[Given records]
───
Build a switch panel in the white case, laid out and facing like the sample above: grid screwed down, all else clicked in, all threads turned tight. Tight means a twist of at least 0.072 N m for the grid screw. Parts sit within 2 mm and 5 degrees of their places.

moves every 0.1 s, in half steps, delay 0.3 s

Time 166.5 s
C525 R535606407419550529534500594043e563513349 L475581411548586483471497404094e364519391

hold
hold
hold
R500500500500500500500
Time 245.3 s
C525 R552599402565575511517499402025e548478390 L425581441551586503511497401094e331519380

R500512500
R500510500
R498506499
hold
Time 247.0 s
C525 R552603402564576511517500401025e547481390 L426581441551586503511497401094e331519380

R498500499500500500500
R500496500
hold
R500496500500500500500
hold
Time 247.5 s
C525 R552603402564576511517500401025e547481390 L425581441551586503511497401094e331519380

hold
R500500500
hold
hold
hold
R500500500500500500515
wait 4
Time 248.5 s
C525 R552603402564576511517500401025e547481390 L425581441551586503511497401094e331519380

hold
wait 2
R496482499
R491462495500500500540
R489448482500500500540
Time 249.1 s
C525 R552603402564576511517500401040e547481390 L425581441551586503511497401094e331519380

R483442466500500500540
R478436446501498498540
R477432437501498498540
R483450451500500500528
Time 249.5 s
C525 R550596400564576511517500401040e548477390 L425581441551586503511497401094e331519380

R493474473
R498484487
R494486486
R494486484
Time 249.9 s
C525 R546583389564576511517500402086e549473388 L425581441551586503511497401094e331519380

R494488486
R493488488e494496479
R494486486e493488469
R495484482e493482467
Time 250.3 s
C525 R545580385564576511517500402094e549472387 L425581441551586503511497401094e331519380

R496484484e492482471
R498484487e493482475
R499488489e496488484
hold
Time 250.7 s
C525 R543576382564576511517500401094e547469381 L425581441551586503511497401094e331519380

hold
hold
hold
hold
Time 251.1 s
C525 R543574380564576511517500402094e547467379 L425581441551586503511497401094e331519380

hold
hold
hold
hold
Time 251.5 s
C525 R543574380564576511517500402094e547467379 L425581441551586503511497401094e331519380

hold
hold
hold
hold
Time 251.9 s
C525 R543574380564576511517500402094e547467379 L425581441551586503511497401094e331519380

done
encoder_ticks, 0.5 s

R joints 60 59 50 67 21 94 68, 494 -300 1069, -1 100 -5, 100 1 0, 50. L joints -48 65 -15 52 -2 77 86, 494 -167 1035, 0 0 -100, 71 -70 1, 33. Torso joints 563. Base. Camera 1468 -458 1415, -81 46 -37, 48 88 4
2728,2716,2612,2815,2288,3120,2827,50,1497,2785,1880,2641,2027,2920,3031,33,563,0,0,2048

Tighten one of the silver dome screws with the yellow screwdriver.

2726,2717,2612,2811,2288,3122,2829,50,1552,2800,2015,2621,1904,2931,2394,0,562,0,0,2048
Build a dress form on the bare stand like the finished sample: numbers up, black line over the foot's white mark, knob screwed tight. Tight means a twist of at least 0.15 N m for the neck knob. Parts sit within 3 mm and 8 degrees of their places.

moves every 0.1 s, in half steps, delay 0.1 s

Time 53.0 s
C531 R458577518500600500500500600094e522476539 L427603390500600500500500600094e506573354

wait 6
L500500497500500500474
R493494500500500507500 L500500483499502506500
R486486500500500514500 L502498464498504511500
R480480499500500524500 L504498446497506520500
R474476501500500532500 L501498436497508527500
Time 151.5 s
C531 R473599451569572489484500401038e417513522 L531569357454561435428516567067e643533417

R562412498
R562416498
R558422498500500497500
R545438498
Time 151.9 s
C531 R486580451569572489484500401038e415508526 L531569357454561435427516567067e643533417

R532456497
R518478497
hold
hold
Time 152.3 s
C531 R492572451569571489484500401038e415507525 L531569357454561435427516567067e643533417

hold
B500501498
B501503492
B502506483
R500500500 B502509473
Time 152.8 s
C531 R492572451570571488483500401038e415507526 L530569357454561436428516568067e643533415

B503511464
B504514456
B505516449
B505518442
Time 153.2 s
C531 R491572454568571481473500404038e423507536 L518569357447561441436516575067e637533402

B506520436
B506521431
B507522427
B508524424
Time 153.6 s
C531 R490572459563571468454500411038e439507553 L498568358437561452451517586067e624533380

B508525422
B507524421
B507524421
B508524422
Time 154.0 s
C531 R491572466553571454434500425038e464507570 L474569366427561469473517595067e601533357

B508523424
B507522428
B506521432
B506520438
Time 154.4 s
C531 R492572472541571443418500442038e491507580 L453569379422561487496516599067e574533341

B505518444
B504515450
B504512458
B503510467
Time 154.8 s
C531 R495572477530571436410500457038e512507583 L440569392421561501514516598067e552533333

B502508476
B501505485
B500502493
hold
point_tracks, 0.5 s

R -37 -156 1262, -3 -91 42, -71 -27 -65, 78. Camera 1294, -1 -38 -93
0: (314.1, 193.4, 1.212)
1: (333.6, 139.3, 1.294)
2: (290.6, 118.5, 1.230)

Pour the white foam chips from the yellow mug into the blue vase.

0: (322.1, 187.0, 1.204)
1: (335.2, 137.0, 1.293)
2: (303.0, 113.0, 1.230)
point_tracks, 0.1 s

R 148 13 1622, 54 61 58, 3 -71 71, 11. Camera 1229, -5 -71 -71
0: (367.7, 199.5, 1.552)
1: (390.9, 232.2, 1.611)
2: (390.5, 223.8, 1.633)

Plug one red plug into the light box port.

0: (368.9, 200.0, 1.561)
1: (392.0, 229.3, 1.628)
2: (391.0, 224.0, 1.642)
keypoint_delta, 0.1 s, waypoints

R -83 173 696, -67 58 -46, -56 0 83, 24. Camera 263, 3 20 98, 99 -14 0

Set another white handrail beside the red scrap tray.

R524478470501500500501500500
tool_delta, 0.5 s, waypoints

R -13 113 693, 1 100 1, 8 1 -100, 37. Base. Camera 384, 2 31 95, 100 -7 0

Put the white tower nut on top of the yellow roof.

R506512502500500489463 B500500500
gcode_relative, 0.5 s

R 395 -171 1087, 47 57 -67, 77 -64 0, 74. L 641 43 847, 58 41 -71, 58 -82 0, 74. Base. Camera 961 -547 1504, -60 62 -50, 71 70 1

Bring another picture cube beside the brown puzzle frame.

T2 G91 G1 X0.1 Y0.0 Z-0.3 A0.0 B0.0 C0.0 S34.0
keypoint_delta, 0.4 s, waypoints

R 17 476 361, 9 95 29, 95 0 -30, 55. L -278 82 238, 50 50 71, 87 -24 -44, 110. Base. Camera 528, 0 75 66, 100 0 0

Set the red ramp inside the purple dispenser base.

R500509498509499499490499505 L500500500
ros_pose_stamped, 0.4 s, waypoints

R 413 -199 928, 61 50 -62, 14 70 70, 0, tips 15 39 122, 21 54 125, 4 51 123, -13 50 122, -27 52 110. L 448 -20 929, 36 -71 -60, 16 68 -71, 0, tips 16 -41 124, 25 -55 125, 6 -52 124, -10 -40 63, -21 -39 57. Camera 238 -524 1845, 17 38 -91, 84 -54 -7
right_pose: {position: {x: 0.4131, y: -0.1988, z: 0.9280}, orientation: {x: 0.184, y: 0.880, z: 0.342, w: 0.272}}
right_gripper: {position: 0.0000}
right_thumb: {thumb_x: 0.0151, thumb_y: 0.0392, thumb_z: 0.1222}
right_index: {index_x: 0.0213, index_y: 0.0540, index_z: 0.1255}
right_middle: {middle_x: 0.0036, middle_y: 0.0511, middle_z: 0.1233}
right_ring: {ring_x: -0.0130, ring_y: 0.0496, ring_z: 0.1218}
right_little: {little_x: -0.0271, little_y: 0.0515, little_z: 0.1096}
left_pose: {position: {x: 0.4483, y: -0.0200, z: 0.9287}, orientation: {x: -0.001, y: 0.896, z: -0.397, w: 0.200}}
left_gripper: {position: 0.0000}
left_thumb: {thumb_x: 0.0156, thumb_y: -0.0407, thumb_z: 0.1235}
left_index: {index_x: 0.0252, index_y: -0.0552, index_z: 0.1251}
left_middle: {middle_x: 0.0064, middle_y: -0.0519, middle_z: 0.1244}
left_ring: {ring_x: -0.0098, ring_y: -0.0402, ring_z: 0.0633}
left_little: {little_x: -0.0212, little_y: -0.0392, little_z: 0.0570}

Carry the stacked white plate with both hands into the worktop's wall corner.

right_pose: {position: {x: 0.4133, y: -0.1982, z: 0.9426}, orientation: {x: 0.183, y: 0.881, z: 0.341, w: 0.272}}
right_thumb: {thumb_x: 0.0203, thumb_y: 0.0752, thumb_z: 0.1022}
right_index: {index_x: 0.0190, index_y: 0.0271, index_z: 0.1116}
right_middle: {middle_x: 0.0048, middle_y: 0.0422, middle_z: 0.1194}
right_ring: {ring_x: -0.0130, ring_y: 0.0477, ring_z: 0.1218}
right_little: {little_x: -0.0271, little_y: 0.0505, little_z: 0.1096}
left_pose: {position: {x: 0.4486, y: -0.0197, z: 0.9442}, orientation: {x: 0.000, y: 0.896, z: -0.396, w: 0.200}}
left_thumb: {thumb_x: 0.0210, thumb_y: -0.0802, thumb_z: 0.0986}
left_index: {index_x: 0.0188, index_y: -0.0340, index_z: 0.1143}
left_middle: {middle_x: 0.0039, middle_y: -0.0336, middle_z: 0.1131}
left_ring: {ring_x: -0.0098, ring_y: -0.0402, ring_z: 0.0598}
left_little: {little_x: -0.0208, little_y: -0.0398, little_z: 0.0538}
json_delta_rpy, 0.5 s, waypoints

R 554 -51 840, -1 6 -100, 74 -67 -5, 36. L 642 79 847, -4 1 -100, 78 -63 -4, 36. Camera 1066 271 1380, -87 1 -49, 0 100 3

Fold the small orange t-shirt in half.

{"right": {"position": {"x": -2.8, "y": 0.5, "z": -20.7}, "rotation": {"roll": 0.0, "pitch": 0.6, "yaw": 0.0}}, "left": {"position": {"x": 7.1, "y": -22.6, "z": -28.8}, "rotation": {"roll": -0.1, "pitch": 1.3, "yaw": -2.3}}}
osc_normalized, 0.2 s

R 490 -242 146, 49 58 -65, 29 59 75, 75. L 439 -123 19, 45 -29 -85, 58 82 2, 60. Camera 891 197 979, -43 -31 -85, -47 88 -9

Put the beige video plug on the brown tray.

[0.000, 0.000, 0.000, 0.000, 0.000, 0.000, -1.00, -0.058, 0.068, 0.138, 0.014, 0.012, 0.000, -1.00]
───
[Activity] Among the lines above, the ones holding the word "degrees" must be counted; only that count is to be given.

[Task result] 2